Brock climbed down the ladder to the platform, and stepped aside. The soldier at the foot of the ladder automatically stood at attention. Brock looked at him, pursing his lips. Like the general and himself, the soldier was dressed in a suit of leather, though of noticeably worse quality. There was a small ax stuck behind his belt, and a rather large, wooden whistle hanging from a leather thongs around his neck.

"At ease," said McAdam, stepping off the last rung of the ladder. He and Brock walked off in the direction of the settlement, talking quietly.

The soldier watched them go for a while, then climbed the ladder: he was on duty until four in the afternoon. His name was Ed Nanni, and he was an army private in both worlds. At this moment, his original back on Earth was sleeping soundly in the barracks of an army base in New Jersey.

Ed Nanni hoped his wife in New York had collected what he'd sent her earlier that day: two eggs, a smoked chicken drumstick, a couple of carrots, and a cob of corn. Things were increasingly grim at home. There was absolutely no food to be bought anywhere. They were surviving on his army rations, and what food he could send during his three-day stints in the New World.

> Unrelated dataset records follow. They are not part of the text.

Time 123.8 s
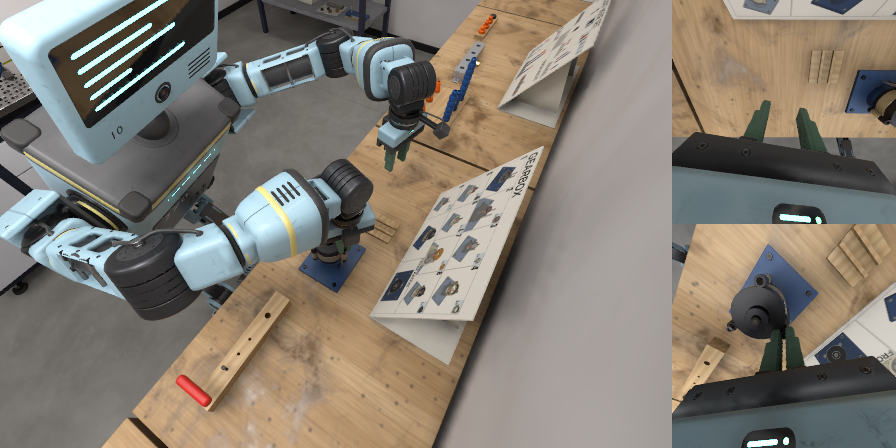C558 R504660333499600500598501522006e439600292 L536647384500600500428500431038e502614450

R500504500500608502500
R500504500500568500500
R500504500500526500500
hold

Thank God they didn't have children! His wife's brother in New York had two. He used to have four, until fairly recently. Flu had killed one, and diarrhea another. And there was another problem. Ed's wife was beginning to look like a movie extra in one of those films about zombies. It didn't do much for their sexual relationship. He was kinda happy to be confined to the barracks at the New Jersey base.

He was also happy to have a fling going with Corporal Janice Wilkinson in the general's office, in the New World. Thanks to her, he was enjoying several benefits. Corporal Wilkinson was the general's administrative assistant. In addition to providing him with sex, she frequently took some food from the general's quarters, and gave some to Nanni. She was a great, warm-hearted girl, and best of all his wife would never know. It just wasn't possible.

There was only one bad note in all this: Ed Nanni didn't like the way Janice bossed him around in the bedroom. He thought it was the Army's fault, though maybe she was also subconsciously influenced by wearing all this leather. They had made her a corporal, and he was a private. The rank thing kind of seeped into relationships. Well, he was going to change the balance of power soon. He'd been promised promotion by the captain commanding his company.

Once I'm sergeant I'll show her who is the boss, Ed Nanni thought. Once I'm sergeant I'll fuck her so hard she'll be pleading for mercy.

Smiling to his thoughts, he resumed watching out for curious foreign colonists embarking on unauthorized exploration journeys.